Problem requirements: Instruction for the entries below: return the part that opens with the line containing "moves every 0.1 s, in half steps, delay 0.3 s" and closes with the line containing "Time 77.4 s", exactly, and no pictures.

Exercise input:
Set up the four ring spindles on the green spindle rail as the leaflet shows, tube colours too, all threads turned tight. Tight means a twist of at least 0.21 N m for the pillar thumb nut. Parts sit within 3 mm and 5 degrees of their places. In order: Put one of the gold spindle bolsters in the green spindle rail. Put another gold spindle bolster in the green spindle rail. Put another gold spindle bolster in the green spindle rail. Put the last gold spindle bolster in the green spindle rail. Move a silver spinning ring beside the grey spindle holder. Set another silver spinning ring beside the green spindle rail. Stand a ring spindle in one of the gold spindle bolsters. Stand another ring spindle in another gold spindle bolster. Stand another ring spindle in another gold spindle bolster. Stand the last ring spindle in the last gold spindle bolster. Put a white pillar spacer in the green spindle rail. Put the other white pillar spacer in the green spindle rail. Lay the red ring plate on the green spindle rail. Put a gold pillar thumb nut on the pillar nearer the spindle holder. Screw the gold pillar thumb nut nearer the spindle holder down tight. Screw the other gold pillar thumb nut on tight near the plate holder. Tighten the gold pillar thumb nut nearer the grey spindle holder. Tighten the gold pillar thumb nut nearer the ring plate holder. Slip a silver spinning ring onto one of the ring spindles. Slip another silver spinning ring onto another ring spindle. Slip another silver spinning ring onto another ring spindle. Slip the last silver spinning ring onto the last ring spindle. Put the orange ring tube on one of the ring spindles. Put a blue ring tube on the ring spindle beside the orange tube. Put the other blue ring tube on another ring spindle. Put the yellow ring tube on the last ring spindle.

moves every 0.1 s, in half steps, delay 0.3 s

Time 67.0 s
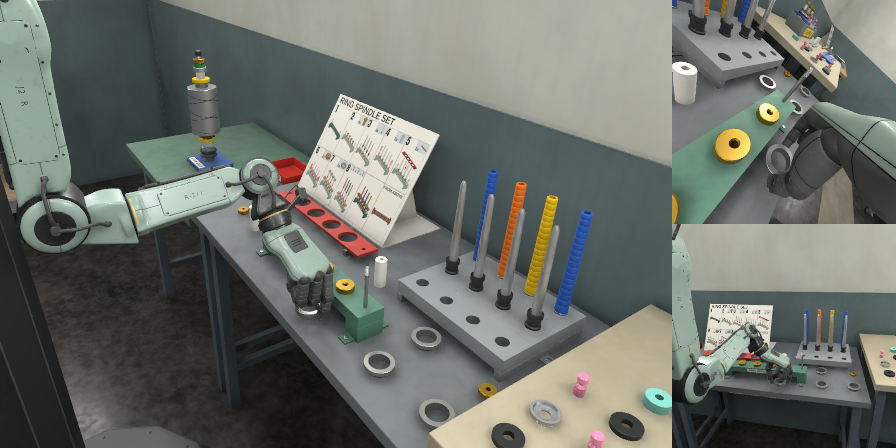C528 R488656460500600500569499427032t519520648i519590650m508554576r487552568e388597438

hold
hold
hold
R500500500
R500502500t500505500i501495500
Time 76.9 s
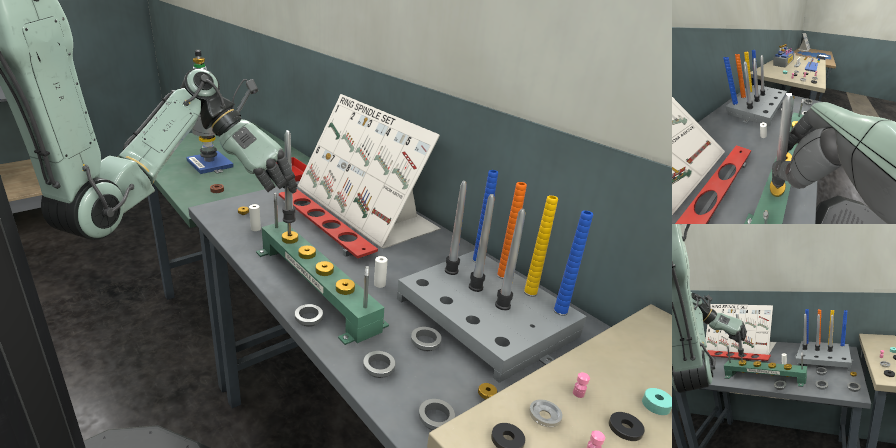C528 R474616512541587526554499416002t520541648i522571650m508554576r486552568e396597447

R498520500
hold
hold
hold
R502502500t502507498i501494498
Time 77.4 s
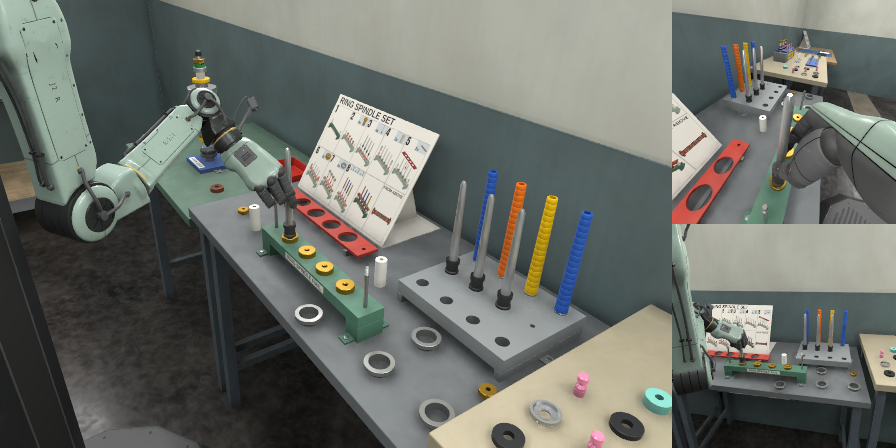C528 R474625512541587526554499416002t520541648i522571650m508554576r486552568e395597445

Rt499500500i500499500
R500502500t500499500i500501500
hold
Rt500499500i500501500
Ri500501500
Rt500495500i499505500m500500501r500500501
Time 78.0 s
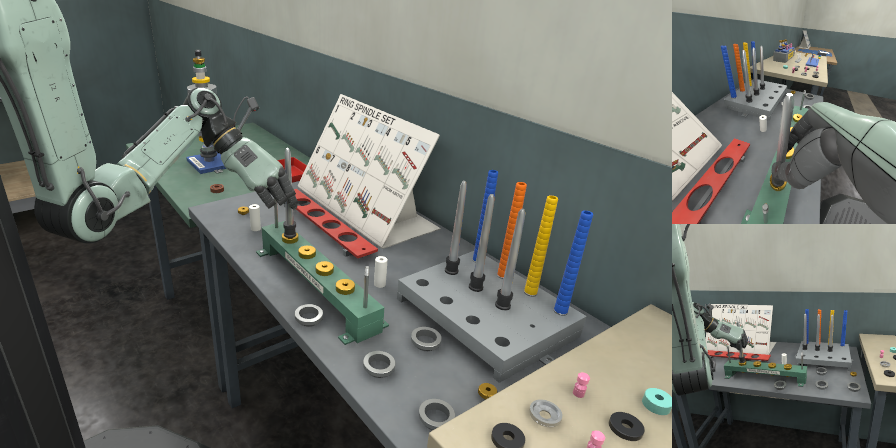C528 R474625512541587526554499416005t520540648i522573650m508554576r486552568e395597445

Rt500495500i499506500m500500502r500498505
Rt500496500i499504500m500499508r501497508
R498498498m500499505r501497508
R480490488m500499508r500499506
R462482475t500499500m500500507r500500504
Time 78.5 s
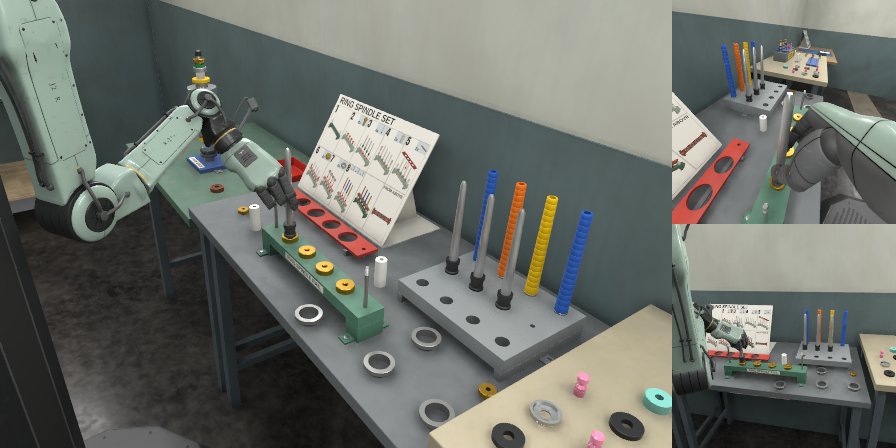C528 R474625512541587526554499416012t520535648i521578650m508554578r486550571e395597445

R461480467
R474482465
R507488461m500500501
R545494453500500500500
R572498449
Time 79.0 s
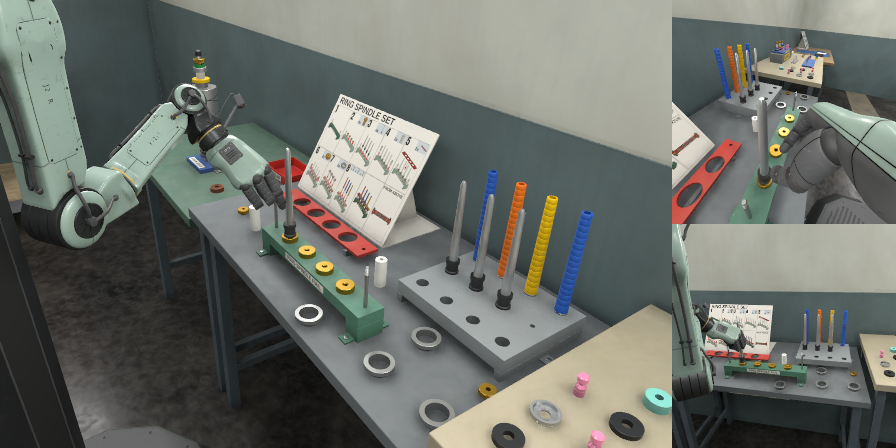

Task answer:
moves every 0.1 s, in half steps, delay 0.3 s

Time 67.0 s
C528 R488656460500600500569499427032t519520648i519590650m508554576r487552568e388597438

hold
hold
hold
R500500500
R500502500t500505500i501495500
Time 76.9 s
C528 R474616512541587526554499416002t520541648i522571650m508554576r486552568e396597447

R498520500
hold
hold
hold
R502502500t502507498i501494498
Time 77.4 s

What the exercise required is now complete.